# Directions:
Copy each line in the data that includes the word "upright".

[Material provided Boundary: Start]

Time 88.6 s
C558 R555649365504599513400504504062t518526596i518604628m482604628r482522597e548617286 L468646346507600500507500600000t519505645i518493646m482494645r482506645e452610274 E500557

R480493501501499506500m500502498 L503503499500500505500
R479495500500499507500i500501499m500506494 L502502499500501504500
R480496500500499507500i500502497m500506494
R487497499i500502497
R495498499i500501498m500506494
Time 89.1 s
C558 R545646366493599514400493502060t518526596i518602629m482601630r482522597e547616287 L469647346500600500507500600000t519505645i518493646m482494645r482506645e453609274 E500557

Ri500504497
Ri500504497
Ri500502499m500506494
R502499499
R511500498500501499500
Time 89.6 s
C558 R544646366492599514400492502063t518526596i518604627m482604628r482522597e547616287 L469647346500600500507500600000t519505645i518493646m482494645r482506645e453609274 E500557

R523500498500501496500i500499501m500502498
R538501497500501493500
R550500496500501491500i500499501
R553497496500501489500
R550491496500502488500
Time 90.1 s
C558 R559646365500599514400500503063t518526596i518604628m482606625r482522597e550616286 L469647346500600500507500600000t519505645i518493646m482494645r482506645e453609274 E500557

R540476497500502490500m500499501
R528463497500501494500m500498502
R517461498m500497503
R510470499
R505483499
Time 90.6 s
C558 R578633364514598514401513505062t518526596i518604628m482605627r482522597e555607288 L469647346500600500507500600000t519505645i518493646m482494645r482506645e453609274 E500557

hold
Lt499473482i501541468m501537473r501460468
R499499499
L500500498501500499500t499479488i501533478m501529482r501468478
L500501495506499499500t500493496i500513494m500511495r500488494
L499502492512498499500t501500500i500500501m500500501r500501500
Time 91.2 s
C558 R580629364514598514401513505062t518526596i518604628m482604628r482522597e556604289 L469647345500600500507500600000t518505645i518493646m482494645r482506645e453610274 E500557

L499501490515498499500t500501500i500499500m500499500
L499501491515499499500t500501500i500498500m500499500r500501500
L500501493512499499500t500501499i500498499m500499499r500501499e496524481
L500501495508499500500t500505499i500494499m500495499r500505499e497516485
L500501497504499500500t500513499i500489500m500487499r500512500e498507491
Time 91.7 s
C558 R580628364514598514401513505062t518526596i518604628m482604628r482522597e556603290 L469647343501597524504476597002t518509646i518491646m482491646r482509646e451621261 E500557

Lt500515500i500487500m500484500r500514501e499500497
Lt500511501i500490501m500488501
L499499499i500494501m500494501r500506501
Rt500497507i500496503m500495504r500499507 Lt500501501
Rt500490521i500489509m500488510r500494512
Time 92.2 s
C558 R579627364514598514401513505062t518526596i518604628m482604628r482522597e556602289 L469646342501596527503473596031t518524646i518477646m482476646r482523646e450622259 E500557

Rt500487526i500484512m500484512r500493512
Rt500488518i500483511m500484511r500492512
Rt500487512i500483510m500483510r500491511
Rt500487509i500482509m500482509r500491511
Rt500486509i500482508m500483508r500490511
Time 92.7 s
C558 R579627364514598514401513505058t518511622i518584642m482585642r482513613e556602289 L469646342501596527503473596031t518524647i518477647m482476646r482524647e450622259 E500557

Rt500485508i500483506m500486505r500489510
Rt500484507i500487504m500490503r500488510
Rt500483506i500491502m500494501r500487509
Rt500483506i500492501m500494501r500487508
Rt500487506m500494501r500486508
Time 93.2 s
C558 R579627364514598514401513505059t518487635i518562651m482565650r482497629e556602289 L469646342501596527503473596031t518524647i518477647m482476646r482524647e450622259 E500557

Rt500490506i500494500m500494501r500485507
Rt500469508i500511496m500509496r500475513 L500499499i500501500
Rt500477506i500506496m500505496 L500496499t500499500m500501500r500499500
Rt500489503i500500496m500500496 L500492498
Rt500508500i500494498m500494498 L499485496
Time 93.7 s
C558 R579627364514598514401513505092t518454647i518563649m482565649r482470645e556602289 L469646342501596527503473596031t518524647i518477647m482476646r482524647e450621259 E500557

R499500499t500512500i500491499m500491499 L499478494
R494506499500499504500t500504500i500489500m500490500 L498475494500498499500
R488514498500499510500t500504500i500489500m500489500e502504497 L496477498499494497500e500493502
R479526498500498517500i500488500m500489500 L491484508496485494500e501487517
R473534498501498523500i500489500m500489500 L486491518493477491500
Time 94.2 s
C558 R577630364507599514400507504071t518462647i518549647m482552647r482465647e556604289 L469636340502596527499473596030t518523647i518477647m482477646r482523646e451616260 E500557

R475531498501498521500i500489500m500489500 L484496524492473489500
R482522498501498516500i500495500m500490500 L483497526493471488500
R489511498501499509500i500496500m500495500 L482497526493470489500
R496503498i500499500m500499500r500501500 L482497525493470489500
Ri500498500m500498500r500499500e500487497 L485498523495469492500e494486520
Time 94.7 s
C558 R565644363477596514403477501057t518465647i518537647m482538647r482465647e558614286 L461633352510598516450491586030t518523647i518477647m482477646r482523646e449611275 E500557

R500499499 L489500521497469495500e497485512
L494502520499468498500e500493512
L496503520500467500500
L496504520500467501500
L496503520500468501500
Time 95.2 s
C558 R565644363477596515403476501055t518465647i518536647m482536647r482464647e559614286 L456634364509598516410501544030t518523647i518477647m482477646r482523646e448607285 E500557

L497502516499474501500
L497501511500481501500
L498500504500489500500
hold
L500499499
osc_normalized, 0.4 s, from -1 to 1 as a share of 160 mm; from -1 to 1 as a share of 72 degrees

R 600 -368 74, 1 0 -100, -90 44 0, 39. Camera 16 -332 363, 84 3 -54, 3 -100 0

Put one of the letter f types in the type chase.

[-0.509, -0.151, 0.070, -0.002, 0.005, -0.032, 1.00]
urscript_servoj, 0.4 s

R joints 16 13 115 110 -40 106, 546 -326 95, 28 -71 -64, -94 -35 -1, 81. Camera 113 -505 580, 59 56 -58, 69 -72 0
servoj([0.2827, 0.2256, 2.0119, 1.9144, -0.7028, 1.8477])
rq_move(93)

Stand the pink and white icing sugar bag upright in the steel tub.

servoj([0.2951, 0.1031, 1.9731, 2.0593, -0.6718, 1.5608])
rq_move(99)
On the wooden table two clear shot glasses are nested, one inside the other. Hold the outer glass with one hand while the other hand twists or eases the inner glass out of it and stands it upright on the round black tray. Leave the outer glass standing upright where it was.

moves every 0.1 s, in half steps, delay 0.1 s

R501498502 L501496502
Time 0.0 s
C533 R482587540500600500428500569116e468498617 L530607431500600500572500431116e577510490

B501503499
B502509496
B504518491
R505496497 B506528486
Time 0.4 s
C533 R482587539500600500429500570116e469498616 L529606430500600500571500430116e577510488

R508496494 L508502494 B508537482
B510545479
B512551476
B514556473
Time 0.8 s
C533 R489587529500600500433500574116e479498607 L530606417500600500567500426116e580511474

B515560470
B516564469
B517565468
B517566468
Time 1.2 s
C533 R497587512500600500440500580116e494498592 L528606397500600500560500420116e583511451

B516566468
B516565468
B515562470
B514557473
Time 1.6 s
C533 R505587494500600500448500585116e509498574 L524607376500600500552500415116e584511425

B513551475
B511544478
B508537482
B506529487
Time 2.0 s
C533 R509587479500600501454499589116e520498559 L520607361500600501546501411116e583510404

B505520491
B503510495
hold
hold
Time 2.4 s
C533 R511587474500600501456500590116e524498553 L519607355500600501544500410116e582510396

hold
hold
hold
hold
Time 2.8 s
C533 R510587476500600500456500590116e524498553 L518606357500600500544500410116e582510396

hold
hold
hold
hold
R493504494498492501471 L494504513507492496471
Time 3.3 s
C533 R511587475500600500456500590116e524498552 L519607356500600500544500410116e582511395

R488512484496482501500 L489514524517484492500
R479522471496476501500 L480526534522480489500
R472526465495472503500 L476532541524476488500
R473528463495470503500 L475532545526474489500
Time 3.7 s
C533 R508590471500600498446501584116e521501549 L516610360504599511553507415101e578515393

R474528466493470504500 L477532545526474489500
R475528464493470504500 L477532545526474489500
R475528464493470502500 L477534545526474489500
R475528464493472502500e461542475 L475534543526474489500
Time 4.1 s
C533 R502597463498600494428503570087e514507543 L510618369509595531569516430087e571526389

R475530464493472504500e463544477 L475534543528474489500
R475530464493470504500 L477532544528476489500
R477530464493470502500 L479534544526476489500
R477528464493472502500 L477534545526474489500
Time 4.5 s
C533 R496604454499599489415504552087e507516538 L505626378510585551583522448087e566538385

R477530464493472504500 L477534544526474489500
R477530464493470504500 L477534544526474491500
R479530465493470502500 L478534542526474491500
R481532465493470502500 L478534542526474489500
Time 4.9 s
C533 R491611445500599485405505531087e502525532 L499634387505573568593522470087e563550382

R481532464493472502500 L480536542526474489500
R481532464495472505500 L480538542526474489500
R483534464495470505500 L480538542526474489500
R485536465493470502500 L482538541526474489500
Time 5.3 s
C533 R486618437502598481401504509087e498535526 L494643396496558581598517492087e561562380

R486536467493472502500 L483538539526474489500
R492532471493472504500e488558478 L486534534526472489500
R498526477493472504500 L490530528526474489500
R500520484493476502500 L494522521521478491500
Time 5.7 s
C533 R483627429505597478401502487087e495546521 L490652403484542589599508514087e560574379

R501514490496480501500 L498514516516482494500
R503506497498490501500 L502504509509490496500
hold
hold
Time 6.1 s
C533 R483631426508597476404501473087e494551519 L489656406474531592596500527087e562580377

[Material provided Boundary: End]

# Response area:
Stand the pink and white icing sugar bag upright in the steel tub.
On the wooden table two clear shot glasses are nested, one inside the other. Hold the outer glass with one hand while the other hand twists or eases the inner glass out of it and stands it upright on the round black tray. Leave the outer glass standing upright where it was.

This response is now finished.